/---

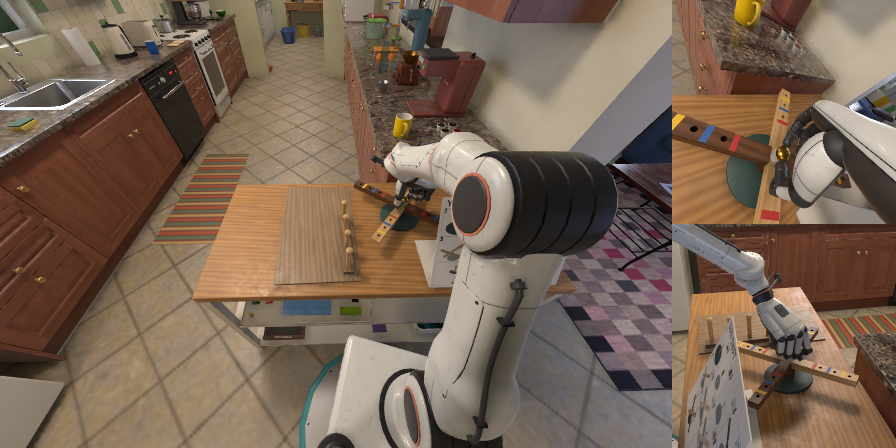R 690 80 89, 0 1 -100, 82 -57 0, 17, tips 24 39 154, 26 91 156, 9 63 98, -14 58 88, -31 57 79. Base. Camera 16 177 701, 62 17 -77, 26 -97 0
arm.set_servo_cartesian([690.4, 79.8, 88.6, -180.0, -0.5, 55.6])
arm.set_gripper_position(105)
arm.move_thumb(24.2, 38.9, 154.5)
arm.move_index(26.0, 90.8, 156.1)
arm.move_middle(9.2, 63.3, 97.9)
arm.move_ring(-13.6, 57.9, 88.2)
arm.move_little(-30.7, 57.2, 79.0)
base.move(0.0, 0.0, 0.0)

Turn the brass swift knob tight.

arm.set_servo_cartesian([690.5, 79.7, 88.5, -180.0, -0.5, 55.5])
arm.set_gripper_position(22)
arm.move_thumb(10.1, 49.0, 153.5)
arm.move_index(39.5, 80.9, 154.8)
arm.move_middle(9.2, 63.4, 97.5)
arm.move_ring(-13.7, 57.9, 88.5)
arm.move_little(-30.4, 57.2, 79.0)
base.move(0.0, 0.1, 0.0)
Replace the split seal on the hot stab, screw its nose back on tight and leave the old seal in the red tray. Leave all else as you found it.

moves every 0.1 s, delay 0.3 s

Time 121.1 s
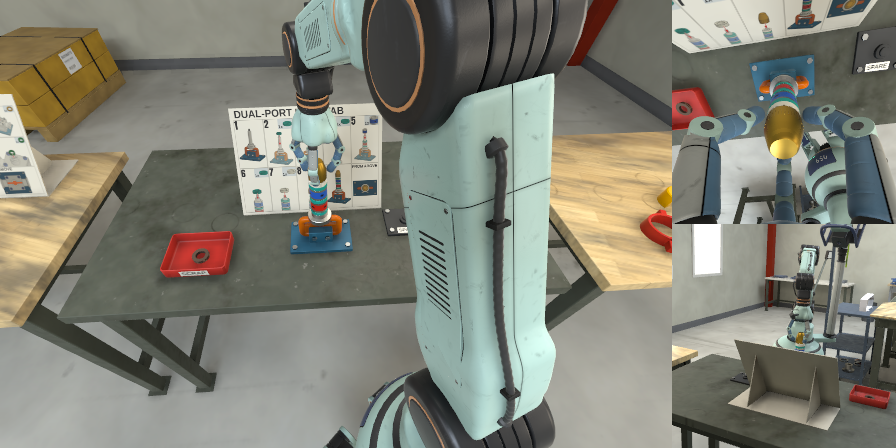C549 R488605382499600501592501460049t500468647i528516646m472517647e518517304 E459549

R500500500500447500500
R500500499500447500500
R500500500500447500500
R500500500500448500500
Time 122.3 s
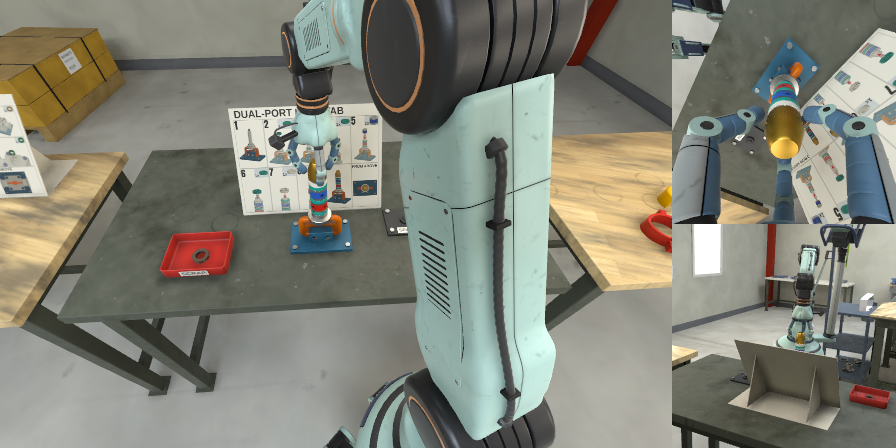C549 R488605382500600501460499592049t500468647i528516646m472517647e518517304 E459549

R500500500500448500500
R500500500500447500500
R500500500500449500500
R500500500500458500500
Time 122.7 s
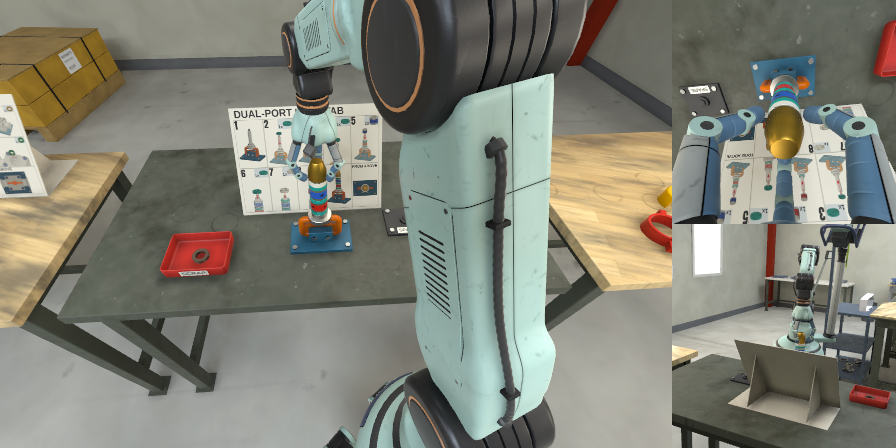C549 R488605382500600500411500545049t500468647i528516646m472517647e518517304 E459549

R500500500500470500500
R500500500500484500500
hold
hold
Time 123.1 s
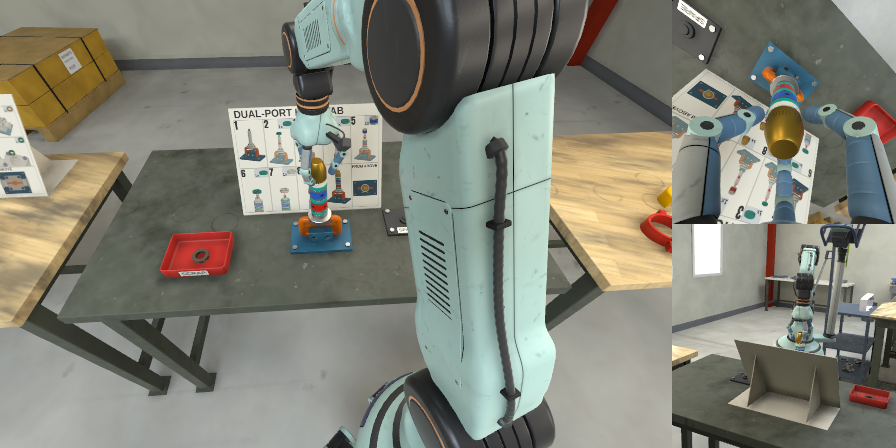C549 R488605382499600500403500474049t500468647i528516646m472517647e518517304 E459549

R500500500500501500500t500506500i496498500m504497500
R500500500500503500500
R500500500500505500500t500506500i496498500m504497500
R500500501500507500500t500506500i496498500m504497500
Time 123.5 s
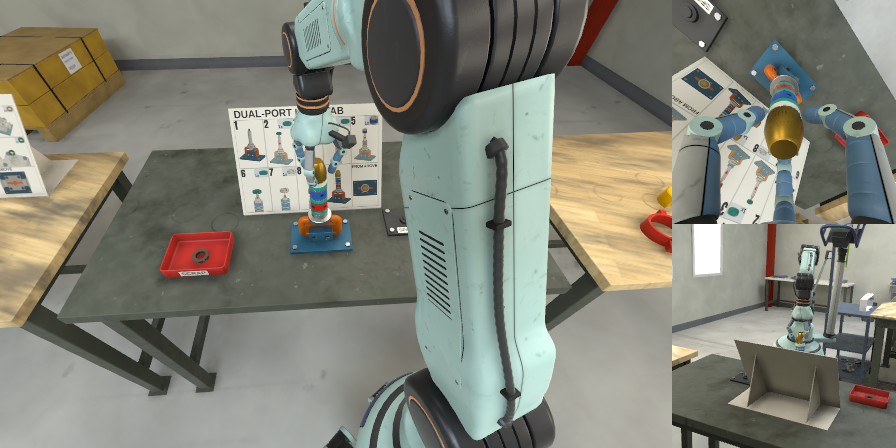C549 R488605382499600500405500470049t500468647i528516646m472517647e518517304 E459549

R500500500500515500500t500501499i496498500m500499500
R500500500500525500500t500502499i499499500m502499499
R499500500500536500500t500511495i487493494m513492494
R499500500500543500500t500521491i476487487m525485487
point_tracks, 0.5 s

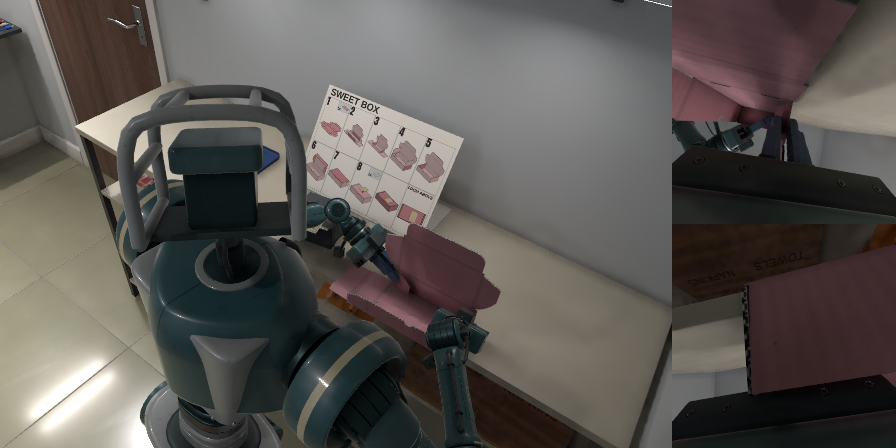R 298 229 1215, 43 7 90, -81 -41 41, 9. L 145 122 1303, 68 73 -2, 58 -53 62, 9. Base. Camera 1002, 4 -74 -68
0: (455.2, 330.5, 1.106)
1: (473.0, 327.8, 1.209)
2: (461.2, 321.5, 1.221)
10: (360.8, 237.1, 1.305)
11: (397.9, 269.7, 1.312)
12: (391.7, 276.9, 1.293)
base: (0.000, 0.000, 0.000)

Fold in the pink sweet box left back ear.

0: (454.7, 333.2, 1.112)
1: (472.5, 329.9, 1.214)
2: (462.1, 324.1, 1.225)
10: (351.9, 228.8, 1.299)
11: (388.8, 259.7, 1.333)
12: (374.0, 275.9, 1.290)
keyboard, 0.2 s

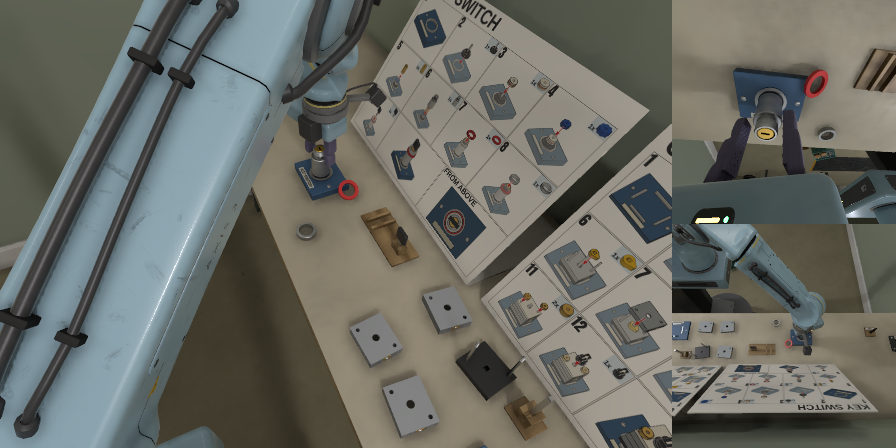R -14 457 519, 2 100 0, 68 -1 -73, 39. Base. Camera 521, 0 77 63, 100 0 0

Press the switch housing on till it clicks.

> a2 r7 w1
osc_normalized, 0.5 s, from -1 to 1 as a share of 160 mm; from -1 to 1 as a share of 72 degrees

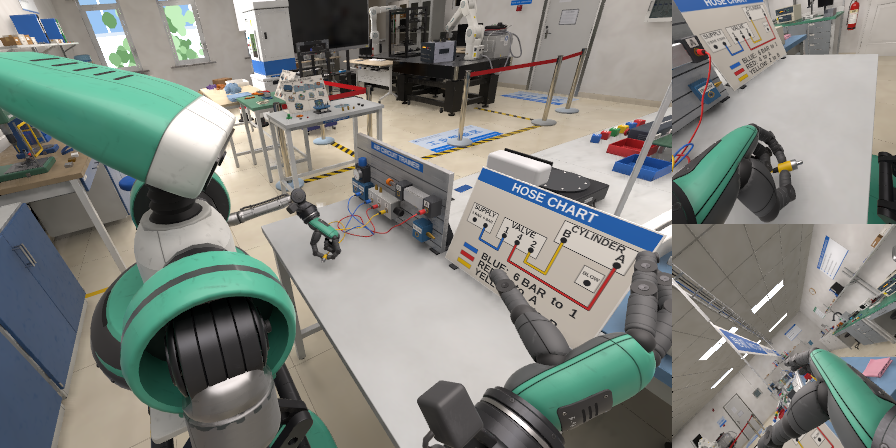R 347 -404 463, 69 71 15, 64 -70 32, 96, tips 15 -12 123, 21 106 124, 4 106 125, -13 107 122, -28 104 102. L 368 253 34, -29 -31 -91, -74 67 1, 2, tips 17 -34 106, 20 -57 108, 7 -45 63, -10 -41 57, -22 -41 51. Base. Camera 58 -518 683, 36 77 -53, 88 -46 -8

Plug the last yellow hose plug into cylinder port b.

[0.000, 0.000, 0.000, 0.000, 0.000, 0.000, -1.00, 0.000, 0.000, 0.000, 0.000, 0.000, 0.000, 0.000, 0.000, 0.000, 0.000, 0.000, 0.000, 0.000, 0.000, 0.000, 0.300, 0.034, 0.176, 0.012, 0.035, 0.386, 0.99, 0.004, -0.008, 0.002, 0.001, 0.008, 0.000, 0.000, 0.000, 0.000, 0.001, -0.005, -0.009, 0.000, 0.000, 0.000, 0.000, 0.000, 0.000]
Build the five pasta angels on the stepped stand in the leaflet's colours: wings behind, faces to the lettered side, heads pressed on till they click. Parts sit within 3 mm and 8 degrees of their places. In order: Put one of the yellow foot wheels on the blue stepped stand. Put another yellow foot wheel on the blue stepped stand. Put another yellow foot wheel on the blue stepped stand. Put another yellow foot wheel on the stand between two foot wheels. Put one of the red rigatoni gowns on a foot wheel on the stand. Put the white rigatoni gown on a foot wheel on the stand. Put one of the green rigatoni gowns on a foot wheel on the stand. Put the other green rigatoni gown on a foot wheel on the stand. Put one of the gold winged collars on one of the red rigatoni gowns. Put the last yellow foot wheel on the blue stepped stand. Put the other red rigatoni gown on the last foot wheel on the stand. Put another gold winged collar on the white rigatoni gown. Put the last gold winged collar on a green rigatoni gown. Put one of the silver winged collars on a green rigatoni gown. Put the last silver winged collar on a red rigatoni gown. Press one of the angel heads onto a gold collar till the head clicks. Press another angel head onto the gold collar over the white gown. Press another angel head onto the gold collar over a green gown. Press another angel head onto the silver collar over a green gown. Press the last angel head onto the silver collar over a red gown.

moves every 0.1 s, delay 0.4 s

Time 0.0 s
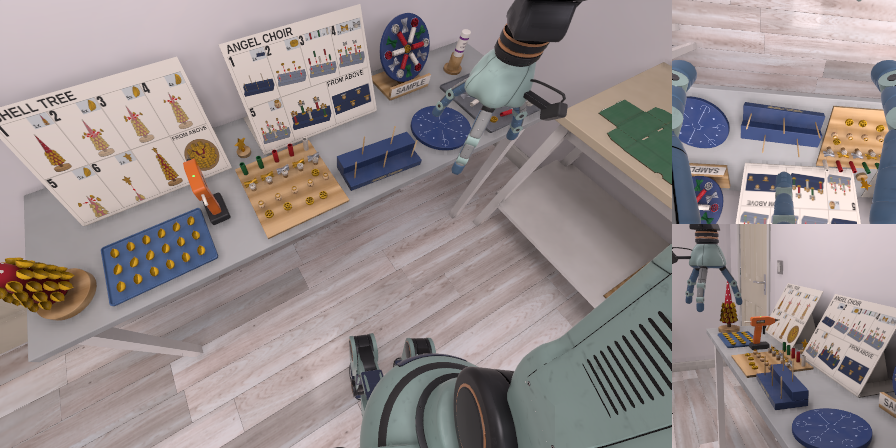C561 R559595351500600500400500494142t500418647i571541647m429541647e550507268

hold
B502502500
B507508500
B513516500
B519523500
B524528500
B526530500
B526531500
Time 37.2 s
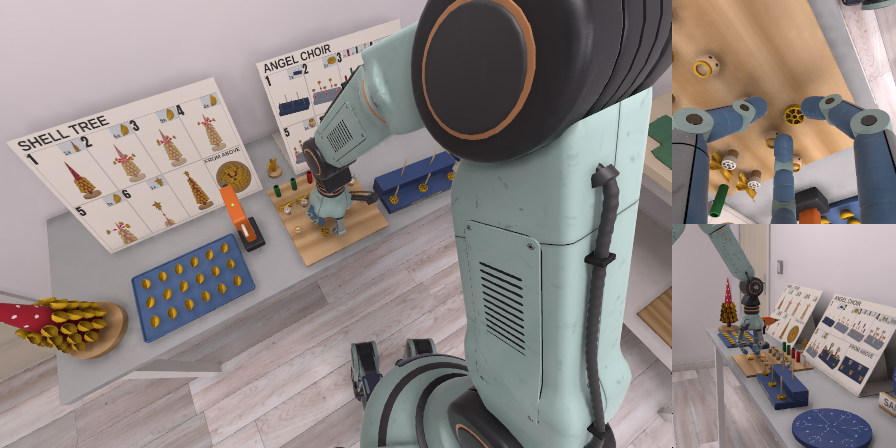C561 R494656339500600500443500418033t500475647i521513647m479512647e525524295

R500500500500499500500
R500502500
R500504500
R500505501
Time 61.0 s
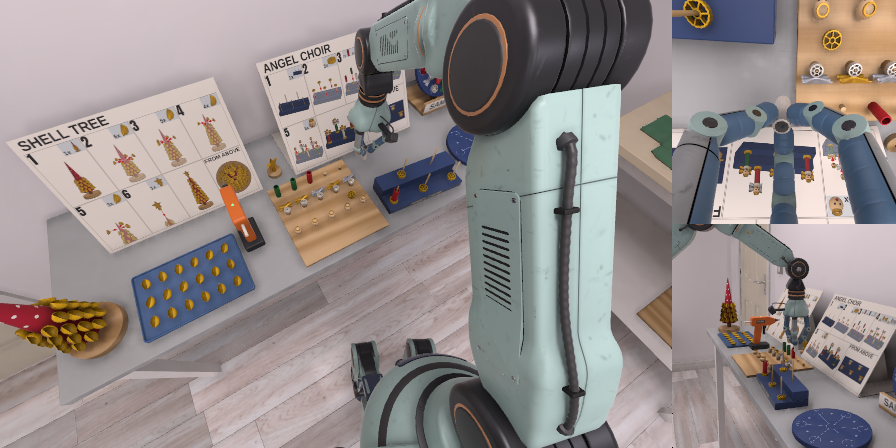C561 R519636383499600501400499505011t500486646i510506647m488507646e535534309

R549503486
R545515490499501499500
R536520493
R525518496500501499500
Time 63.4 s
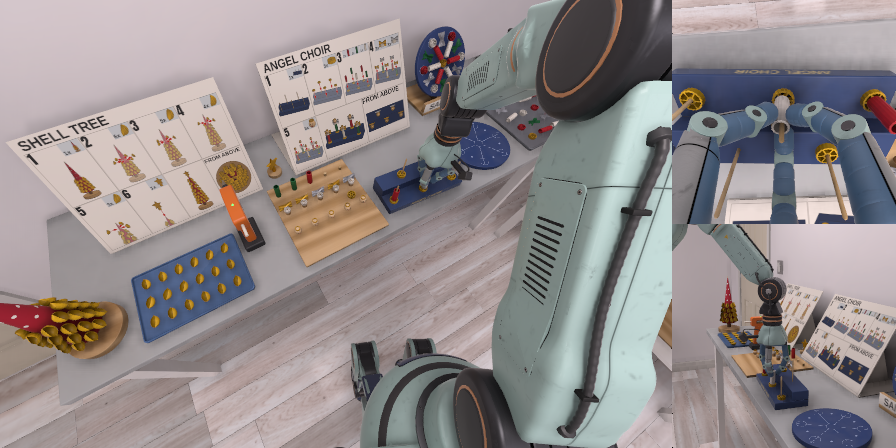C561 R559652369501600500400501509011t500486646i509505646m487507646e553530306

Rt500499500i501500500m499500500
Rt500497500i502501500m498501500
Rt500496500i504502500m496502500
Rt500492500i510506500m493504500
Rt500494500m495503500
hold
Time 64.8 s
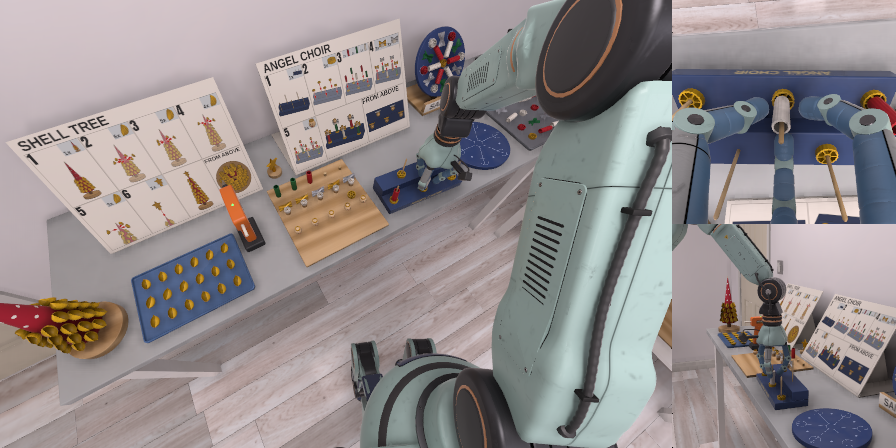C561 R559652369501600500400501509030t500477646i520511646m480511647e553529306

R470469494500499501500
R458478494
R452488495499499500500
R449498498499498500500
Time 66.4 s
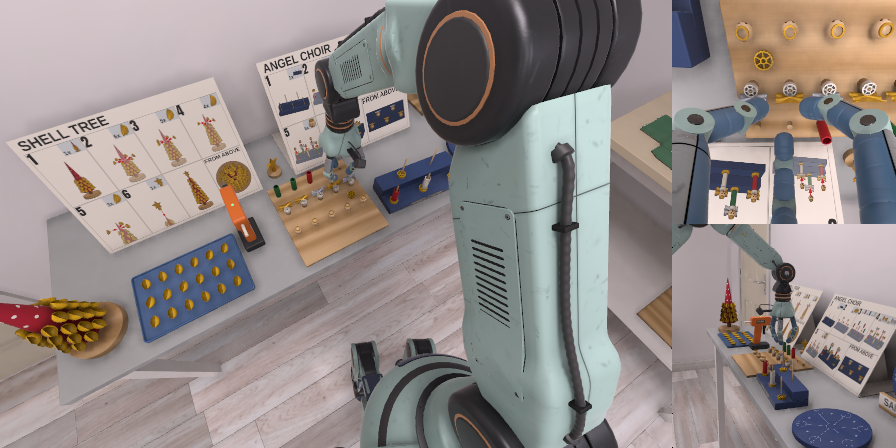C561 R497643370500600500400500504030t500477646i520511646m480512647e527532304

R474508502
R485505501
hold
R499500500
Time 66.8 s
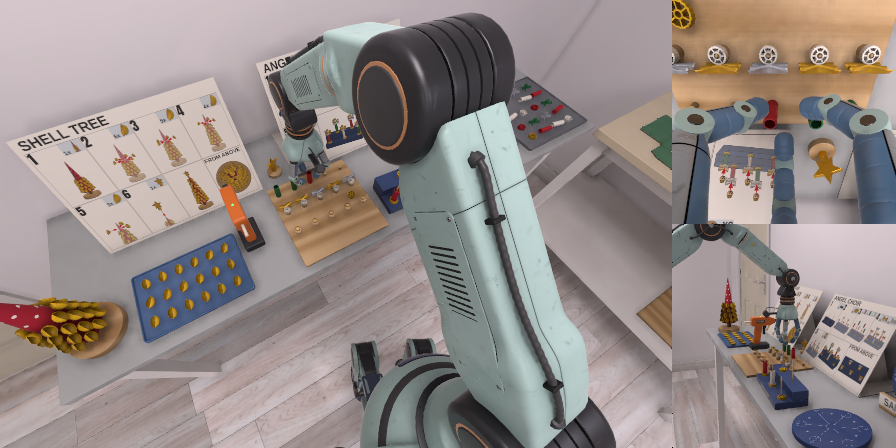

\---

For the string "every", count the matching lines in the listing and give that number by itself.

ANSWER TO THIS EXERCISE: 2